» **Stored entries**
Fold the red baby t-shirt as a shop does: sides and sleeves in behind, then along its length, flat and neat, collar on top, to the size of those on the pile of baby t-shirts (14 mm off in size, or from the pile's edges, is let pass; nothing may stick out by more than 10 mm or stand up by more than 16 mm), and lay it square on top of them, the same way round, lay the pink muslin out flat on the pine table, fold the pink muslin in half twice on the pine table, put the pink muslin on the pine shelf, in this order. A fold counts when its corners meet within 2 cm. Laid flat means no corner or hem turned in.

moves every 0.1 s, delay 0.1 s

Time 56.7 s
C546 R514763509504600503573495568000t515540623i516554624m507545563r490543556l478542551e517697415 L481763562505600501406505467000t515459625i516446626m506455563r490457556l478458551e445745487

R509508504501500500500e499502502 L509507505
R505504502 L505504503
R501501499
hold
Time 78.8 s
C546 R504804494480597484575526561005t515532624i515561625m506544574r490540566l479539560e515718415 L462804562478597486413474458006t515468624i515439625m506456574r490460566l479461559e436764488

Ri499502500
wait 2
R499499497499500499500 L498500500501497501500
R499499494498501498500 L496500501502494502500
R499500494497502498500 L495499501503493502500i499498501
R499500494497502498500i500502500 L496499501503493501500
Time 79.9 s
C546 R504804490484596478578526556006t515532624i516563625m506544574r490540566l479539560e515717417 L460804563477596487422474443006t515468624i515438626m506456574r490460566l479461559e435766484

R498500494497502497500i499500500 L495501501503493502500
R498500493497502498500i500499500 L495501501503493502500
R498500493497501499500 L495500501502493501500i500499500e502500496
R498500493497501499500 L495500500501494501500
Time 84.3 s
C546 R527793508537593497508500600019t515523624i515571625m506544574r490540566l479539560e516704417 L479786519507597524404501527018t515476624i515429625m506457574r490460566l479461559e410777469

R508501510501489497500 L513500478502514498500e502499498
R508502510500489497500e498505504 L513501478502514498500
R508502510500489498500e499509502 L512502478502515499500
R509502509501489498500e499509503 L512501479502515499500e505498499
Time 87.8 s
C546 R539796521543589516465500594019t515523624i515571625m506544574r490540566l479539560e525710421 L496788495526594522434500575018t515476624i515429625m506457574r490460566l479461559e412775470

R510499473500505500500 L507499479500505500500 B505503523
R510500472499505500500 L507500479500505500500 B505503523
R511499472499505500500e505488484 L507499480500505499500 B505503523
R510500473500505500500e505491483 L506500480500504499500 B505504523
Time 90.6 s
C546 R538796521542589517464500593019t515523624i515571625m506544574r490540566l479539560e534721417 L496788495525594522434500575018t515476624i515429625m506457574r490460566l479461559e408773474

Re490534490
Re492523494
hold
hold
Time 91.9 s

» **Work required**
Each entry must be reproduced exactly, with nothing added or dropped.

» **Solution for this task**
Fold the red baby t-shirt as a shop does: sides and sleeves in behind, then along its length, flat and neat, collar on top, to the size of those on the pile of baby t-shirts (14 mm off in size, or from the pile's edges, is let pass; nothing may stick out by more than 10 mm or stand up by more than 16 mm), and lay it square on top of them, the same way round, lay the pink muslin out flat on the pine table, fold the pink muslin in half twice on the pine table, put the pink muslin on the pine shelf, in this order. A fold counts when its corners meet within 2 cm. Laid flat means no corner or hem turned in.

moves every 0.1 s, delay 0.1 s

Time 56.7 s
C546 R514763509504600503573495568000t515540623i516554624m507545563r490543556l478542551e517697415 L481763562505600501406505467000t515459625i516446626m506455563r490457556l478458551e445745487

R509508504501500500500e499502502 L509507505
R505504502 L505504503
R501501499
hold
Time 78.8 s
C546 R504804494480597484575526561005t515532624i515561625m506544574r490540566l479539560e515718415 L462804562478597486413474458006t515468624i515439625m506456574r490460566l479461559e436764488

Ri499502500
wait 2
R499499497499500499500 L498500500501497501500
R499499494498501498500 L496500501502494502500
R499500494497502498500 L495499501503493502500i499498501
R499500494497502498500i500502500 L496499501503493501500
Time 79.9 s
C546 R504804490484596478578526556006t515532624i516563625m506544574r490540566l479539560e515717417 L460804563477596487422474443006t515468624i515438626m506456574r490460566l479461559e435766484

R498500494497502497500i499500500 L495501501503493502500
R498500493497502498500i500499500 L495501501503493502500
R498500493497501499500 L495500501502493501500i500499500e502500496
R498500493497501499500 L495500500501494501500
Time 84.3 s
C546 R527793508537593497508500600019t515523624i515571625m506544574r490540566l479539560e516704417 L479786519507597524404501527018t515476624i515429625m506457574r490460566l479461559e410777469

R508501510501489497500 L513500478502514498500e502499498
R508502510500489497500e498505504 L513501478502514498500
R508502510500489498500e499509502 L512502478502515499500
R509502509501489498500e499509503 L512501479502515499500e505498499
Time 87.8 s
C546 R539796521543589516465500594019t515523624i515571625m506544574r490540566l479539560e525710421 L496788495526594522434500575018t515476624i515429625m506457574r490460566l479461559e412775470

R510499473500505500500 L507499479500505500500 B505503523
R510500472499505500500 L507500479500505500500 B505503523
R511499472499505500500e505488484 L507499480500505499500 B505503523
R510500473500505500500e505491483 L506500480500504499500 B505504523
Time 90.6 s
C546 R538796521542589517464500593019t515523624i515571625m506544574r490540566l479539560e534721417 L496788495525594522434500575018t515476624i515429625m506457574r490460566l479461559e408773474

Re490534490
Re492523494
hold
hold
Time 91.9 s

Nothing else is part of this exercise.